Samenvatting
In deze memorie van antwoord beantwoordt de staatssecretaris de schriftelijke vragen van de Eerste Kamer over dit wetsvoorstel. De memorie van antwoord is als volgt ingedeeld:
- Inleiding
- Uitvoering
- Evenwichtige liquidatieverliesregeling
- Overige vragen
De staatssecretaris kondigt in deze memorie van antwoord ook een wetsvoorstel aan naar aanleiding van het advies van de Adviescommissie Ter Haar over het aanpassen van het zogenoemde ‘arm’s length-beginsel’. Omdat landen het arm’s length-beginsel verschillend of niet toepassen, kunnen in internationale situaties mismatches ontstaan.

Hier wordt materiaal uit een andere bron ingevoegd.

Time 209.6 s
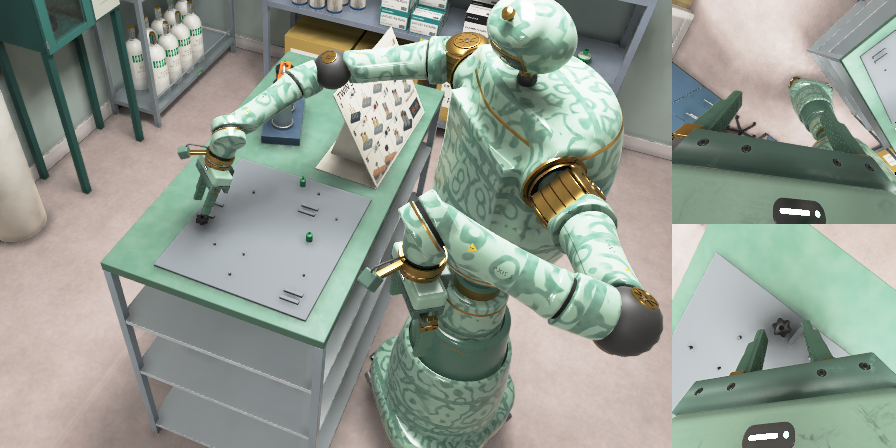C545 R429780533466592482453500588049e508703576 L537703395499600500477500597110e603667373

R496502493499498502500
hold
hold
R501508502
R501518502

Om deze mismatches weg te nemen zal het kabinet – in het voorjaar van 2021 – een afzonderlijk wetsvoorstel aan de Tweede Kamer aanbieden.
De staatssecretaris gaat ook in op het recente NLF-W-artikel van Bart van der Burgt, getiteld: ‘Een pleidooi voor aanpassing van diverse “opgeofferd bedrag”-voorschriften’ (NLF-W 2020/24). Van der Burgt wijst in dit artikel op de systematiek die gebruikt wordt om het opgeofferde bedrag te bepalen, zowel in geval van splitsingen als in andere bepalingen in de vennootschapsbelasting (bijvoorbeeld ten aanzien van fusies of het huidige zesde lid van artikel 13d Wet VpB 1969) en stelt voor om deze systematiek ten aanzien van al deze bepalingen te wijzigen.

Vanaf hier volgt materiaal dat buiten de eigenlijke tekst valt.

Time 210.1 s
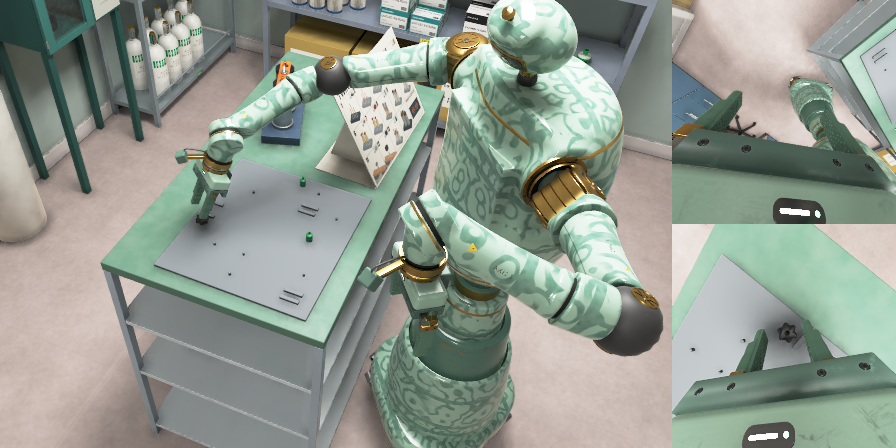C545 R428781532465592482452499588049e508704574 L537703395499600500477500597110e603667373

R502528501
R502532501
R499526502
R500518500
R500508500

Volgens de staatssecretaris betreft dit een (niet wenselijke) ingrijpende wijziging die onder andere gevolgen zal hebben voor de bewijslastpositie van de Inspecteur. Wel zegt hij toe dat de Belastingdienst voor de bepaling van het opgeofferde bedrag van de aan de verkrijger in het kader van een splitsing uitgereikte aandelen, in voorkomende gevallen onder door de Belastingdienst te stellen voorwaarden, uit kan gaan van een evenredig gedeelte van het voor de aandelen in de splitsende rechtspersoon opgeofferde bedrag in die gevallen waarin die splitsing niet in overwegende mate gericht is geweest op het verruimen van de mogelijkheid om een liquidatie- of stakingsverlies in aanmerking te nemen.